Anti TNF ilaçlar kullanılabilecektir.

 

c)  Yukarıda a ve b maddesinde belirtilen ilaçlar;

 

Fizik Tedavi ve Rehabilitasyon, Erişkin ve Pediyatrik Romatoloji, İmmunoloji Uzman tabiplerinin en az birinin bulunduğu Üniversite hastaneleri ile Eğitim ve araştırma hastanelerinde ve Immunoloji ve/veya Romatoloji uzman tabibinin bulunduğu Resmi sağlık kurumlarında düzenlenecek sağlık kurulu raporuna dayanılarak,  bu uzman tabiplerden biri tarafından reçete edilebilecektir.

Intravenöz formları, mutlaka ilacın başlandığı Üniversite hastaneleri ile Eğitim ve araştırma hastanelerinde veya İmmunoloji ve/veya Romatoloji uzman tabibinin bulunduğu resmi sağlık tesisinde uygulanacaktır.

Subkütan formlarının ilk dozları ilacın başlandığı Üniversite hastaneleri ile Eğitim ve araştırma hastanelerinde veya İmmunoloji ve/veya Romatoloji uzman tabibinin bulunduğu resmi sağlık tesisinde tabip gözetiminde yapılacak, uygun enjeksiyon tekniği konusunda hastaya veya hasta yakınına eğitim verildikten sonra ilgili uzman tabip uygun gördüğü taktirde hastane dışında uygulanmak üzere iki aylık dozlar halinde reçete edilebilecektir.

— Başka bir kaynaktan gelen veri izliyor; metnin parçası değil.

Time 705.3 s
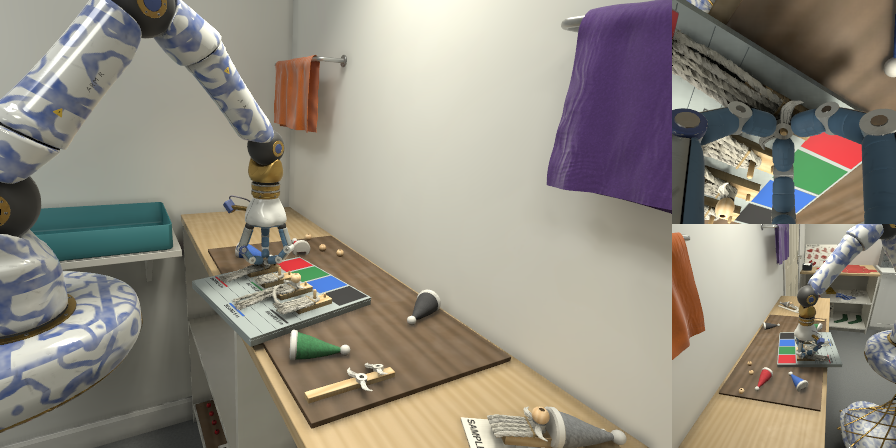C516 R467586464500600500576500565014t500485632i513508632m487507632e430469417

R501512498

Hastalar üç ayda bir Üniversite hastaneleri ile Eğitim ve araştırma hastanelerinde veya Immunoloji ve/veya Romatoloji uzman tabibinin bulunduğu resmi sağlık tesisinde muayene edilecek, ilk ilaç etkinliği üç ay sonunda değerlendirilecek, yeterli cevap alınamamışsa (Romatoid Artrit için, DAS 28’de 0.6 puandan, Ankilozan Spondilit için, BASDAİ’de 2 birimden daha az düzelme olması, psöriatik artrit için, psöriatik artrit yanıt kriterlerine “PSARC” göre yanıt alınamaması durumunda) ilaca devam edilmeyecektir.

 

d) Psoriyazis Vulgariste Üniversite hastaneleri ve Eğitim ve Araştırma hastanelerinde Cilt Hastalıkları Uzman Tabibinin yer aldığı diğer hastalık modifiye edici ilaçlara dirençli olduğunu, kullanılacak ilacın miktar ve süresini belirten sağlık kurulu raporuna dayanılarak Cilt Hastalıkları Uzman Tabiplerince yazılabilecektir.

 

e) Crohn hastalığında; diğer tedavilere cevap vermeyen fistülize vakalarda hastalığın teşhis, kullanılan ilacın ismi, günlük kullanım dozu ve kullanım süresini belirten İç hastalıkları ve Genel cerrahi, uzmanlarının bulunduğu sağlık kurulu raporuna dayanılarak sağlık tesislerinde klinik koşullarda uygulanacaktır. Bu grup ilaçlar sağlık kurulu raporuna dayanılarak iç hastalıkları, genel cerrahi uzmanlarınca reçete edilir.

 

f) Leflunomid Kullanım İlkeleri;

 

 Diğer hastalık modifiye edici ilaçlarla kontrol altına alınamadığı veya bu ilaçlara kontrendikasyonu olduğu belgelenmiş romatoid artritli hastalarda iç hastalıkları, romatoloji, immünoloji veya fizik tedavi ve rehabilitasyon uzman hekimlerinden birinin yer aldığı sağlık kurulu raporu ile verilebilir. Tedavinin devamında reçete bu uzman hekimler tarafından düzenlenir. Raporda tedavinin ne kadar süredir devam edeceği, ilacın adı, dozu ve kullanım süresi ile ayrıntılı tedavi şemasını belirtilecektir.  

 

12.7.2. Antidepresanlar ve Antipsikotiklerin Kullanım İlkeleri

 

 a) Trisiklik ve Tetrasiklik antidepresanlar tüm hekimlerce yazılabilir.

 

Yeni nesil (SSRI, SNRI, RIMA, NASSA gibi gruplara giren) Antidepresanlar, Psikiyatri (Erişkin ve Çocuk) veya Nöroloji(Erişkin ve Çocuk) uzman hekimleri tarafından yazılacaktır.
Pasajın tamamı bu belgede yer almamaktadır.